Planet Four
January 9, 2013 6:28 AM   Subscribe

With the help of Stargazing Live, 10,506 citizen scientists are exploring the surface of Mars like never before.
posted by Dr. Fetish (8 comments total) 7 users marked this as a favorite
 
Citizen! Science!
posted by joecacti at 6:43 AM on January 9, 2013 [1 favorite]


Works fine on my iPad 1. I imagine I'll be using it even more now.
posted by curious nu at 7:26 AM on January 9, 2013


Interesting notion of leveraging human inquisitiveness coupled with the child-like "look, I'm helping" attribute of untrained fools/slaves generating data that will probably end up tweeted with the #overlyhonestmethods hashtag of:
#overlyhonestmethods identified penis shaped sublimation fan on surface of Mars using unverified, group sourced chart
posted by coachfortner at 8:22 AM on January 9, 2013 [1 favorite]

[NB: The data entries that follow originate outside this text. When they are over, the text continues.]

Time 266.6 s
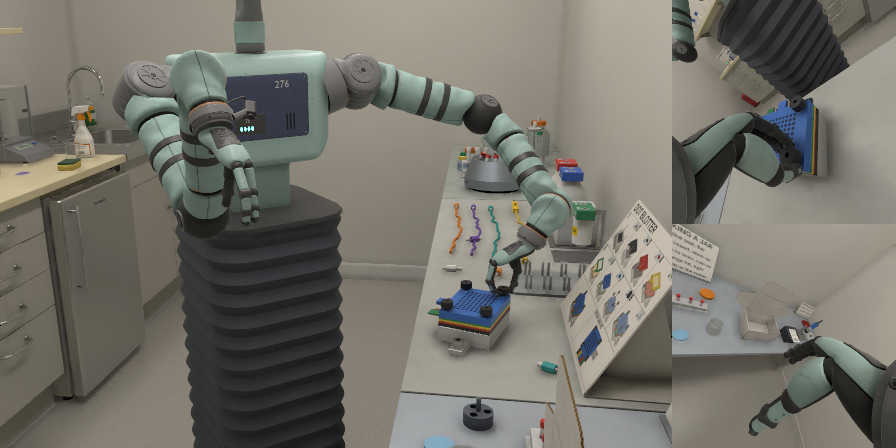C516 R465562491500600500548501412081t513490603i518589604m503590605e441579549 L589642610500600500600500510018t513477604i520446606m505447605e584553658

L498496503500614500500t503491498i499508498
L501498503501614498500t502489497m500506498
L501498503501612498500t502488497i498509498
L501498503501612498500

WHoa that's fun! And scientistic!
posted by Mister_A at 8:26 AM on January 9, 2013


Speaking as a one-time science educator, the value to the individual of this kind of recruitment is inferior even to most third-grade science courses. And that's saying something.

'Circle this black blob' is not learning science. Maybe the creators of these sites ought to stop to realize they owe something to the people they're trying to lineup as grunt volunteers, like the grads and undergrads who used to get corralled into the endlessly boring job of looking at bubble-chamber pictures.

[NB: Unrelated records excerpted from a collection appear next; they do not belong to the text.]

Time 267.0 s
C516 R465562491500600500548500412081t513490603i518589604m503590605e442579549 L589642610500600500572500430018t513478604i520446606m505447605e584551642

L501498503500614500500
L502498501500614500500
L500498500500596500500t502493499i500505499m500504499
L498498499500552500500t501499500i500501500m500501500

The same goes for 95% of the 'citizen scientist' (at least one of those words is ironic in the context) sites I've checked out. Typically they take, take, take for a long time before they ask themselves what they're giving back. At least when Seti-At-Home did that, all they asked for was cycles.
posted by Twang at 9:14 AM on January 9, 2013


At least when Seti-At-Home did that, all they asked for was cycles.

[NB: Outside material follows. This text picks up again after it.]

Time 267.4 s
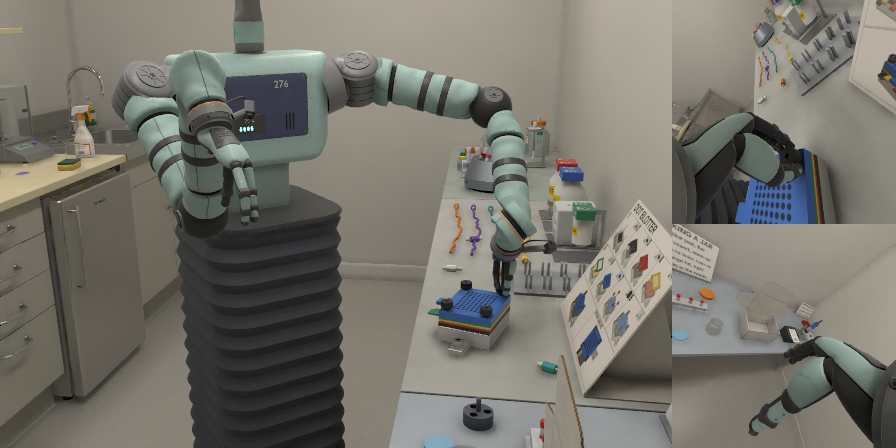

I couldn't get anything to show up, so apparently that site asks for more cycles than my computer is willing to give.
posted by benito.strauss at 9:58 AM on January 9, 2013


Martian version of Previously *ocean floor content.
posted by PistachioRoux at 2:13 PM on January 9, 2013


At a summer work study job in college I made a program that was used to identify abnormalities in photographs much like this. And that was before I really knew how to program. In what way is this useful? I can see circling interesting features, but circling "dark spots" is trivial.